No one else spoke, but when the meeting broke, the Quakers of Barbados clustered about Paxmore to ask if he had knowledge of this or that Quaker who had passed through the island on the way to Boston, and he was able to recite a doleful litany: “He was hanged. She was tied to the great cannon and whipped. He is preaching in the fields near Ipswich, but I fear for him.”
And then an older man took him by the arm, and
when they were apart, said, “Thank thee, Friend Edward, for thy spiritual message, which heartened us. But did thee have to say, in public meeting, the word naked?” Paxmore said, “I think it was necessary,” and the old Quaker said, “Perhaps so, but to speak of a woman naked ... even though it was not of her doing ...” He was not at all sure.
On Monday, Paxmore became involved with a task that made little impression on him at the time but which would later exert an indelible influence on his life. An English ship put into Barbados carrying as passenger the captain of another vessel, and this man hurried to Spence’s chandlery complaining that while approaching the neighboring island of St. Lucia he had been attacked by pirates. With ample muskets and fixed guns his crew had been able to hold off the pirates and even to inflict substantial damages.
“If no harm to thy ship, what’s the problem?” Spence asked.
“During the fight, while the crew was occupied, our cargo of slaves revolted and ripped chains from the moorings.”
“They can be fixed.”
“But when we unloaded them they tore up the barracoon.”
“That’s serious,” Spence said gravely. “Can’t have slaves rioting.” And he arranged for Paxmore and two other carpenters to return with the captain to St. Lucia to repair the ship and the barracoon.
It was a pleasant sail over the beautiful green-blue waters of the Caribbean, and Paxmore was in a happy frame of mind when the ship approached Marigot Bay, where the damaged vessel rested. He was not prepared for the beauty that awaited him: the entrance to the bay was scarcely visible from the open sea, but once attained, it spread before Paxmore’s eyes a wonderland of green mountains, tropical valleys and blue water. It was one of the finest small harbors in the world, a place of enchantment, and here the wounded vessel waited.

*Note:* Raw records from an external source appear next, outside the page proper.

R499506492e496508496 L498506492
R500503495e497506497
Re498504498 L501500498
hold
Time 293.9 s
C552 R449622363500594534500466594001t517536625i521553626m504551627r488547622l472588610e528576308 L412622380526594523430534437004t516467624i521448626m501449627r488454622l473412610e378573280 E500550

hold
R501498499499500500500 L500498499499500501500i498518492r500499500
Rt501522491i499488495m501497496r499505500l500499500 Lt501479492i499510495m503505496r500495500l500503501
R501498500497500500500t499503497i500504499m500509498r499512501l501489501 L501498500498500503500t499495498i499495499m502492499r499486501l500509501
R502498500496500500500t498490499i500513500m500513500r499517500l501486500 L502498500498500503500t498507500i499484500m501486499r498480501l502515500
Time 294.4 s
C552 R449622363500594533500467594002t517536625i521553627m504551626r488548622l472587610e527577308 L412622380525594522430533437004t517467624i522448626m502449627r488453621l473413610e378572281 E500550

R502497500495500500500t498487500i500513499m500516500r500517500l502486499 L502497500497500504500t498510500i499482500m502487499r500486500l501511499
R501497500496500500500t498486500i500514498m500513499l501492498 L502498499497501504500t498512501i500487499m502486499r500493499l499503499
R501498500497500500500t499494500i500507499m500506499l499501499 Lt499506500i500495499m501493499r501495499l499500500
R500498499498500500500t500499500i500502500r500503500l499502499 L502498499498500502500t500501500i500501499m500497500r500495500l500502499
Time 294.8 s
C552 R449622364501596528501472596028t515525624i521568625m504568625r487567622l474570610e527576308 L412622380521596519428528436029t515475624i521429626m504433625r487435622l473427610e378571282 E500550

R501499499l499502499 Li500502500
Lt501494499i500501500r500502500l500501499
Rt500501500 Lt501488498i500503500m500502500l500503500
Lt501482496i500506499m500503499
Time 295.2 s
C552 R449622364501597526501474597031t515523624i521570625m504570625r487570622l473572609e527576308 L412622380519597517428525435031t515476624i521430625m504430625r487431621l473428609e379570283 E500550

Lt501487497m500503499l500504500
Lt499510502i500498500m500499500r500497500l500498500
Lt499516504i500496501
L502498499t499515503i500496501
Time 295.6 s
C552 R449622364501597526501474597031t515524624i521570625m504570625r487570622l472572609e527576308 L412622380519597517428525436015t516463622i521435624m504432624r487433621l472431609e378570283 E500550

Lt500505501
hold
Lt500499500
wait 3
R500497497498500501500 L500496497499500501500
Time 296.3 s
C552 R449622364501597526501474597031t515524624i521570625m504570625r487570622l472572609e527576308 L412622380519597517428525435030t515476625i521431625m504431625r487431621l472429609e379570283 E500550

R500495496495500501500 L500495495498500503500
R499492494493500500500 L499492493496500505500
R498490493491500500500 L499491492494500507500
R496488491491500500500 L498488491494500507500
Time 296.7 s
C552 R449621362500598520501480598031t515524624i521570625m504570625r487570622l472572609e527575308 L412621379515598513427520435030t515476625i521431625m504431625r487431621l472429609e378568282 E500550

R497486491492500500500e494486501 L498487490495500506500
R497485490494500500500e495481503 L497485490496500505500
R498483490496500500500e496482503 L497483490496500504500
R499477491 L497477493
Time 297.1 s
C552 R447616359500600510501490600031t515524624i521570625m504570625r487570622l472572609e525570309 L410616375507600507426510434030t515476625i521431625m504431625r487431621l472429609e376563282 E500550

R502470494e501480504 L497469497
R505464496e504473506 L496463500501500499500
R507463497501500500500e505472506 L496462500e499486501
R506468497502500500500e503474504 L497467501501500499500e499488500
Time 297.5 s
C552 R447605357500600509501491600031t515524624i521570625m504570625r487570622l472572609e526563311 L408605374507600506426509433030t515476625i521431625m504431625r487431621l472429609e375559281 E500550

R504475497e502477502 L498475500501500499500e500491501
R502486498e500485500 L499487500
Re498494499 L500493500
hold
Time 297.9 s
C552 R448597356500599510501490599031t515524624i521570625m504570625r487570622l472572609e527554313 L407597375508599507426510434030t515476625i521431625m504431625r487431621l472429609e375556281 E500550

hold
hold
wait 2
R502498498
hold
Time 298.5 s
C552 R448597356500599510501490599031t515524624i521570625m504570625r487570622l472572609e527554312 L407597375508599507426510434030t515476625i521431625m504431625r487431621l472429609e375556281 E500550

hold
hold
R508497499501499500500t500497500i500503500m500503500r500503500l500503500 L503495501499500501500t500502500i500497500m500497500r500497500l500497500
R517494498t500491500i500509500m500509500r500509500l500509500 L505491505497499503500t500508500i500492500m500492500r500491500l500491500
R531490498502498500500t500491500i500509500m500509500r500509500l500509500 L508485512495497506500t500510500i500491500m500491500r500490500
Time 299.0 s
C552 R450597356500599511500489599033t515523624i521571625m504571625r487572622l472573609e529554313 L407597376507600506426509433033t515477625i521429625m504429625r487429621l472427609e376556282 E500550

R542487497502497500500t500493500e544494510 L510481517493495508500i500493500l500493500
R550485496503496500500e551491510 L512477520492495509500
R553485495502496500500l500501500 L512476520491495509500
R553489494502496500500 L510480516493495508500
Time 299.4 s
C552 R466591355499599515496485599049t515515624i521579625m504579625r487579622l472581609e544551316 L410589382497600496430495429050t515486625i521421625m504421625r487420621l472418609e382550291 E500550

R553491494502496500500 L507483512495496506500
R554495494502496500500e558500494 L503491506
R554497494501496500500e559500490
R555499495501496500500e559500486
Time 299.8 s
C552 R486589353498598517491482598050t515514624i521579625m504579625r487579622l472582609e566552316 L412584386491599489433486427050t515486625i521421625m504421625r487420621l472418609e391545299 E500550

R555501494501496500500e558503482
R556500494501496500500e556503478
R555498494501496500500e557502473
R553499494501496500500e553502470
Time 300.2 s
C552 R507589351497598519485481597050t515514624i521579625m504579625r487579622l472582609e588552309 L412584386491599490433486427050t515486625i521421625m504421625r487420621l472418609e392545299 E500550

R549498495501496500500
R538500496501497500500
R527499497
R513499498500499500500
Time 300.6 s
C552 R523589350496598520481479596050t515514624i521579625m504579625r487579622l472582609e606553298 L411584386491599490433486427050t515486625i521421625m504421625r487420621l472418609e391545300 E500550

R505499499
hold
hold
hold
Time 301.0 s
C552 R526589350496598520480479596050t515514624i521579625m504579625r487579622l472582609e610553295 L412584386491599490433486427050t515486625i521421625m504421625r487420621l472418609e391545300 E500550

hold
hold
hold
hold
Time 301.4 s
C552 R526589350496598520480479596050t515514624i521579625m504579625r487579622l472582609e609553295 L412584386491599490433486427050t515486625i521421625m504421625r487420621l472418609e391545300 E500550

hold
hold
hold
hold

It required only two days for the carpenters to repair the damage done by the pirates and the rioting slaves; then everyone moved ashore to mend the barracoon. This was a high-walled enclosure in which slaves from all ships putting into Marigot were deposited prior to re-shipment to either Brazil or the English colonies of North America. Useless ones, or those who looked as if they might not survive passage to America, were jammed into whatever ship passed and sold in Haiti for six or eight months’ service before they died.